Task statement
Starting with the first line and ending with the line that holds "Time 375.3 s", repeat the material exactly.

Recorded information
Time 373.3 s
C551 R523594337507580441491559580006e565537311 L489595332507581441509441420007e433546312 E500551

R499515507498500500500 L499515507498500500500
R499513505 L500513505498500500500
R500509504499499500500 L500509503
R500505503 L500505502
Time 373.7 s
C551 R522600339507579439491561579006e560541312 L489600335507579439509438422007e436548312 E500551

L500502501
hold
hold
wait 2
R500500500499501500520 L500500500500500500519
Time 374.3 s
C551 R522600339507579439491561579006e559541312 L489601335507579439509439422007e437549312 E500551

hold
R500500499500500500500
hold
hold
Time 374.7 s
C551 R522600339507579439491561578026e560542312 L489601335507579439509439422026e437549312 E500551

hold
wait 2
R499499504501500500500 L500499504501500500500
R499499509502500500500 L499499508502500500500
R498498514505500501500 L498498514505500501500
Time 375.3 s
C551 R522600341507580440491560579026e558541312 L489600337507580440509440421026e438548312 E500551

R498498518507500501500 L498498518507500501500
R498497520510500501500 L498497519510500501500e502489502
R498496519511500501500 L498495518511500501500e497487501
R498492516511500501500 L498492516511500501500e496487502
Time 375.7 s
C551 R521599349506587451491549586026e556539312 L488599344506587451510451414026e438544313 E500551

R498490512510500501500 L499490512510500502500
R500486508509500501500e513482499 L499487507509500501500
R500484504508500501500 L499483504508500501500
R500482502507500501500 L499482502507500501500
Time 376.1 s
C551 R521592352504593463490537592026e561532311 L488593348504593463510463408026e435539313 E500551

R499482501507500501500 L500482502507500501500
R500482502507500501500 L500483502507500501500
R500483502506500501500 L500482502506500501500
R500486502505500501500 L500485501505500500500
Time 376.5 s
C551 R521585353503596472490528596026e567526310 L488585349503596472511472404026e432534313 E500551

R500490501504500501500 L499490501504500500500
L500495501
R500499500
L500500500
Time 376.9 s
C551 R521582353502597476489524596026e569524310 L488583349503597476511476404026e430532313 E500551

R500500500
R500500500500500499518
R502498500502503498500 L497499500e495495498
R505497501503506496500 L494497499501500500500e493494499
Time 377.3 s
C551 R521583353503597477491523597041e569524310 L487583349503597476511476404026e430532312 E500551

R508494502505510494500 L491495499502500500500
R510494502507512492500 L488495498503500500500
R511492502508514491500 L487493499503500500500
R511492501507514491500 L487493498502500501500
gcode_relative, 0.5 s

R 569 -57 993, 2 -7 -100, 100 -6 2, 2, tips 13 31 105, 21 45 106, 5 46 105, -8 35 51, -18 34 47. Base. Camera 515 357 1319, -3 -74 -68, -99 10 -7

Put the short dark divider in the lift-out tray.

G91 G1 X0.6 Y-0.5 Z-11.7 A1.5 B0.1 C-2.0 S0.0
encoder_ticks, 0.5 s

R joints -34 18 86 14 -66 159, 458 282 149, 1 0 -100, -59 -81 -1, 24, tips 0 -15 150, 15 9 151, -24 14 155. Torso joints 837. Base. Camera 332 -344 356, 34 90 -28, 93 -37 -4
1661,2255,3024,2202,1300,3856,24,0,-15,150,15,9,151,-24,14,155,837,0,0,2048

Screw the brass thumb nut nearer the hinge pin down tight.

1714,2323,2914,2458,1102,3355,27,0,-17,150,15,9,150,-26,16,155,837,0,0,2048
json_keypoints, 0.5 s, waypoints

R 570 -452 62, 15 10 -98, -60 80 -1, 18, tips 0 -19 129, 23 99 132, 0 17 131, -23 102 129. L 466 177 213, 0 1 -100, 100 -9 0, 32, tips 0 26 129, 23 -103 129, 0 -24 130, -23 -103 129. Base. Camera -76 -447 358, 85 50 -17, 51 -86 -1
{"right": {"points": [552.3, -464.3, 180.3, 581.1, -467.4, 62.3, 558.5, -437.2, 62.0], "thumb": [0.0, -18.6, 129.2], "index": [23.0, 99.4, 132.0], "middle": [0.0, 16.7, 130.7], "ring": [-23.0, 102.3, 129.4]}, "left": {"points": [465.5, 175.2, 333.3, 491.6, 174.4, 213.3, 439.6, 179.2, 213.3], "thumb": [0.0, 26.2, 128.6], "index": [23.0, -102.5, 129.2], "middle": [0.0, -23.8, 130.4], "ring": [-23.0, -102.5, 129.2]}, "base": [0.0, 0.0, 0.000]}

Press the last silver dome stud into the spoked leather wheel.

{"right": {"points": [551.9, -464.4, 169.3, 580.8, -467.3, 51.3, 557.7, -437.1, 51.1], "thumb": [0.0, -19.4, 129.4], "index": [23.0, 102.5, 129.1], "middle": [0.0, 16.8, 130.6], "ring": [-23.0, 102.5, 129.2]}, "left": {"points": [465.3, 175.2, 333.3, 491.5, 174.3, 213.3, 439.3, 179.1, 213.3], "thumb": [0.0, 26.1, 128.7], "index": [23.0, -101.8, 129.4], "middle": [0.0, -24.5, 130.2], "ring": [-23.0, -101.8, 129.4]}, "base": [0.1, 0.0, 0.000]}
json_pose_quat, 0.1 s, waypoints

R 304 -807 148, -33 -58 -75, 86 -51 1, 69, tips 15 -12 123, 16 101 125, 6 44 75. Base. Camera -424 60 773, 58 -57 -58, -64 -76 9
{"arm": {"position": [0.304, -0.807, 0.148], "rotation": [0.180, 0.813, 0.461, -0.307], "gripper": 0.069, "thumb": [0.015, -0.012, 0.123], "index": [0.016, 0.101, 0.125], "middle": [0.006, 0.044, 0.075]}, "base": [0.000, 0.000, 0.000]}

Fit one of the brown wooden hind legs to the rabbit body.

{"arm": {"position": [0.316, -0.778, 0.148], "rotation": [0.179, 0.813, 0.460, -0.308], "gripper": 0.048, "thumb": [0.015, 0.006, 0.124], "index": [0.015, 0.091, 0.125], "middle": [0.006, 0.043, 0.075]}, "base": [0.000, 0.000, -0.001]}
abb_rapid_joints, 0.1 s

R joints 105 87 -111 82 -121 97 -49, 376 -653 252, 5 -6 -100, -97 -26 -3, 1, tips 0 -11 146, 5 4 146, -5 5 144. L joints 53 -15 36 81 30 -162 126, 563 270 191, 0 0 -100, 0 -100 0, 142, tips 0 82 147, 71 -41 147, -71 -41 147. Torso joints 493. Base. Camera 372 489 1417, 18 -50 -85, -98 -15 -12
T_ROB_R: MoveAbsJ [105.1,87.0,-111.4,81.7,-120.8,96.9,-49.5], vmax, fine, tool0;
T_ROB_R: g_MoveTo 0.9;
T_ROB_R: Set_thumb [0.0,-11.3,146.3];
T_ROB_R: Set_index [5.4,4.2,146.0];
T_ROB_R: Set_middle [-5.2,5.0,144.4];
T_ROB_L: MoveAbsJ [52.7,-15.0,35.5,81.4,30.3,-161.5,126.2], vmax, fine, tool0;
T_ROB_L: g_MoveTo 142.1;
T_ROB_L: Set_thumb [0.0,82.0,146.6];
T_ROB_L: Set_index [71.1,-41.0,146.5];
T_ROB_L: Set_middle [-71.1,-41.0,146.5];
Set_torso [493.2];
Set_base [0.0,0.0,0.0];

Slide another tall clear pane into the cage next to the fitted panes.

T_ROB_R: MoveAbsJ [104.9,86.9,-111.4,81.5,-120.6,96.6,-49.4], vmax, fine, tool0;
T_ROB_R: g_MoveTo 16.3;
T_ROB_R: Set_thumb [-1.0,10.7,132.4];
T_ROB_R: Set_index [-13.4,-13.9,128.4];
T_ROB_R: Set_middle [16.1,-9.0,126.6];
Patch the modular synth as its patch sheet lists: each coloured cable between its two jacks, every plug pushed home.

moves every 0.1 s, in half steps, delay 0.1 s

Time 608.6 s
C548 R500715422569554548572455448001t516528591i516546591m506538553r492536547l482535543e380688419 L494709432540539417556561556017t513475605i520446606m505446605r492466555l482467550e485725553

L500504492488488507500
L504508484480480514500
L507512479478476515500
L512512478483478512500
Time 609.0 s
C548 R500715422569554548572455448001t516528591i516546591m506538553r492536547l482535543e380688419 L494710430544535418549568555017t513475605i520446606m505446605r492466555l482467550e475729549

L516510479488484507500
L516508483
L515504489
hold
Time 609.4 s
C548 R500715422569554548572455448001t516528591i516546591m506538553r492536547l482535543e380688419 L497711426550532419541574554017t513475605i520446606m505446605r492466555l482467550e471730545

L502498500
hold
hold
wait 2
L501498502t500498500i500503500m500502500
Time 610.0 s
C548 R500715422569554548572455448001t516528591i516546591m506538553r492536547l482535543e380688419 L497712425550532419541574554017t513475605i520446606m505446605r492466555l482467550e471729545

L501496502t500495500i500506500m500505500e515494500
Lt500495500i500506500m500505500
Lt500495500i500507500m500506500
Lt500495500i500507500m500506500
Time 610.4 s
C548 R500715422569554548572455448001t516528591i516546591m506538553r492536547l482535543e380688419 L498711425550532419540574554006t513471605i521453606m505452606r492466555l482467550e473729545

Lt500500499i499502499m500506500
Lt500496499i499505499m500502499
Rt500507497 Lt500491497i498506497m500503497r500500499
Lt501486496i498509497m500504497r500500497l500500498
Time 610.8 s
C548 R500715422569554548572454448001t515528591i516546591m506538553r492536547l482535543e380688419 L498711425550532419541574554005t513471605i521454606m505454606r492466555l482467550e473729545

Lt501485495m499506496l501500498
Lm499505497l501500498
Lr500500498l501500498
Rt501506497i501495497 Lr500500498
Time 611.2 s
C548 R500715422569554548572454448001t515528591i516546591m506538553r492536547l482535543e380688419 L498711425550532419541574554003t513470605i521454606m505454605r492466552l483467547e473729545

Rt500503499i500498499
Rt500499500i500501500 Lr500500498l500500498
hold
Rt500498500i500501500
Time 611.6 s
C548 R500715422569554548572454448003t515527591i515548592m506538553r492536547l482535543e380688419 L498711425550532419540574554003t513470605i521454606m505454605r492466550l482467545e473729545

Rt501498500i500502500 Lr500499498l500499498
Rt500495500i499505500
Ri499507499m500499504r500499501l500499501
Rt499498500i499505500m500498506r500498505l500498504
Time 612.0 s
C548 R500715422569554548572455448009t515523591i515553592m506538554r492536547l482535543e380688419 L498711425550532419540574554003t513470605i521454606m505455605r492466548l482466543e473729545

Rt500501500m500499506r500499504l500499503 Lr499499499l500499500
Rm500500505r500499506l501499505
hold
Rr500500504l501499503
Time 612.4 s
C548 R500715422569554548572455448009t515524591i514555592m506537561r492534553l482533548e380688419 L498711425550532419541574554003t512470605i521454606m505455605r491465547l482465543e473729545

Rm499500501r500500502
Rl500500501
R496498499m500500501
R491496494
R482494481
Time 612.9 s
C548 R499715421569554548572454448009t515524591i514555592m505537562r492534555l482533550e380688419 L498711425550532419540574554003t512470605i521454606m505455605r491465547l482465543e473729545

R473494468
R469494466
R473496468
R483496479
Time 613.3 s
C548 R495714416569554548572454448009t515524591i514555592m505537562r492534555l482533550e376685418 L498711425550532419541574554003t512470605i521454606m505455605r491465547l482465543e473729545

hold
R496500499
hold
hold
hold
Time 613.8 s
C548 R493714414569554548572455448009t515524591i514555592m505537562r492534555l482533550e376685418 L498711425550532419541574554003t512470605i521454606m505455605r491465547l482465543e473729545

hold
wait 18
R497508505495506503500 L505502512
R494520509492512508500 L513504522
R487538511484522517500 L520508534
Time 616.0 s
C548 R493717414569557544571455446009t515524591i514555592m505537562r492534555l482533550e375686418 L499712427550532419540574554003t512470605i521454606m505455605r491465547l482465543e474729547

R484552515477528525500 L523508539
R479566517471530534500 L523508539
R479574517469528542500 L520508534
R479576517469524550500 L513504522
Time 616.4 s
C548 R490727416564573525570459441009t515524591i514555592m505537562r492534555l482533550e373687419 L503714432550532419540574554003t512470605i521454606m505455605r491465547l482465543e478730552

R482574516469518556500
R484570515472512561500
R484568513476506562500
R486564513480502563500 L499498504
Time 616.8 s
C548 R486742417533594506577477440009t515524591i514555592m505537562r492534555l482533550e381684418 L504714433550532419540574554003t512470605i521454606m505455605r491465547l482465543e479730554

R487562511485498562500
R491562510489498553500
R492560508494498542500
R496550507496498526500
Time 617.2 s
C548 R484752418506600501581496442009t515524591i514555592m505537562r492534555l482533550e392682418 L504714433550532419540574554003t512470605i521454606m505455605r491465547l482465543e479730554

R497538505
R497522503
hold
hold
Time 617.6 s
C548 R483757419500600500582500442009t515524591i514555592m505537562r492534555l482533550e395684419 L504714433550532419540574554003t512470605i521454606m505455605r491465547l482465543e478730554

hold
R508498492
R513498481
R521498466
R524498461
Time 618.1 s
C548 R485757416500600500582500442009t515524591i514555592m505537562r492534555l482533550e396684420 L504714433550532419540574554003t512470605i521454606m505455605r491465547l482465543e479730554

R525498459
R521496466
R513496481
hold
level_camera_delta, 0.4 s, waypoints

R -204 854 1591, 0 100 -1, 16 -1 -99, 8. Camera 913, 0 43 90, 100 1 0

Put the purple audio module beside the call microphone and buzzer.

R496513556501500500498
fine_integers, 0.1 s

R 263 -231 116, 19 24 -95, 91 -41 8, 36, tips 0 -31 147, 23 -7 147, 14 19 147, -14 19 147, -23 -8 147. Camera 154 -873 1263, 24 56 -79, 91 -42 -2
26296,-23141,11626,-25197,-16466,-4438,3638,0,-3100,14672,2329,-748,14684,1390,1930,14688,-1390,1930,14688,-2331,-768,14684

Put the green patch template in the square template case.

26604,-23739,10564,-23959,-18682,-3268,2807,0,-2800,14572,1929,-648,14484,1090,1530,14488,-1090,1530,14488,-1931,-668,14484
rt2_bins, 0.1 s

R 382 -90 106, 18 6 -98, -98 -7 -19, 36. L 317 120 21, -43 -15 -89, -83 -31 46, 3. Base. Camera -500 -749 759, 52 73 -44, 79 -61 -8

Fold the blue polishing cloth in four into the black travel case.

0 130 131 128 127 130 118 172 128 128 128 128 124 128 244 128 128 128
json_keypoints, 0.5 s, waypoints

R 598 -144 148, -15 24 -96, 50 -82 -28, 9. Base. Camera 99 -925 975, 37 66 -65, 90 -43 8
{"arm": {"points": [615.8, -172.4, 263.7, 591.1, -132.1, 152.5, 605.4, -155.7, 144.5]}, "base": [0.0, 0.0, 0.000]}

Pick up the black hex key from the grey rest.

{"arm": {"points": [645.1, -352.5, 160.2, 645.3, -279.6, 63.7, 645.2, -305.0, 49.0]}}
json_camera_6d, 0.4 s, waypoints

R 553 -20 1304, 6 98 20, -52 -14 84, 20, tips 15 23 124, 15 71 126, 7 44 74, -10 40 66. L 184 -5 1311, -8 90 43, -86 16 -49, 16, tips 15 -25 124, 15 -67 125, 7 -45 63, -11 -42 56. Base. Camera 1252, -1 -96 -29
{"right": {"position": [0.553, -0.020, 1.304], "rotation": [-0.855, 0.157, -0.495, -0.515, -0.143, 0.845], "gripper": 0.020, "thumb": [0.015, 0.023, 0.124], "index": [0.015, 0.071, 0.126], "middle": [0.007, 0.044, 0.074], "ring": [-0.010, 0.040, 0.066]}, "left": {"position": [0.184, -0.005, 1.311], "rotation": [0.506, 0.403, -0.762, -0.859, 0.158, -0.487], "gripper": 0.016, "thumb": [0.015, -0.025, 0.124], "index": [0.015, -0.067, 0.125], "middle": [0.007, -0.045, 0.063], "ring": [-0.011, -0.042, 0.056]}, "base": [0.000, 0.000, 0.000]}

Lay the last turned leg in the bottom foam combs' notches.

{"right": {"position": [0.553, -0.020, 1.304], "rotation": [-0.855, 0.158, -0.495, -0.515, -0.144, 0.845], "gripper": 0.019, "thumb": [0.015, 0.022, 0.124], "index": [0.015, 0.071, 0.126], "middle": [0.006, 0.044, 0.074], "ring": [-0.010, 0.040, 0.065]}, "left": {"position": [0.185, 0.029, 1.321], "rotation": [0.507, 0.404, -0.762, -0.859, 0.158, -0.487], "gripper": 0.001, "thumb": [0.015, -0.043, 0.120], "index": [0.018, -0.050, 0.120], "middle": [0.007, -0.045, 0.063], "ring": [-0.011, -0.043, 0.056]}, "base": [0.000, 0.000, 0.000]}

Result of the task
Time 373.3 s
C551 R523594337507580441491559580006e565537311 L489595332507581441509441420007e433546312 E500551

R499515507498500500500 L499515507498500500500
R499513505 L500513505498500500500
R500509504499499500500 L500509503
R500505503 L500505502
Time 373.7 s
C551 R522600339507579439491561579006e560541312 L489600335507579439509438422007e436548312 E500551

L500502501
hold
hold
wait 2
R500500500499501500520 L500500500500500500519
Time 374.3 s
C551 R522600339507579439491561579006e559541312 L489601335507579439509439422007e437549312 E500551

hold
R500500499500500500500
hold
hold
Time 374.7 s
C551 R522600339507579439491561578026e560542312 L489601335507579439509439422026e437549312 E500551

hold
wait 2
R499499504501500500500 L500499504501500500500
R499499509502500500500 L499499508502500500500
R498498514505500501500 L498498514505500501500
Time 375.3 s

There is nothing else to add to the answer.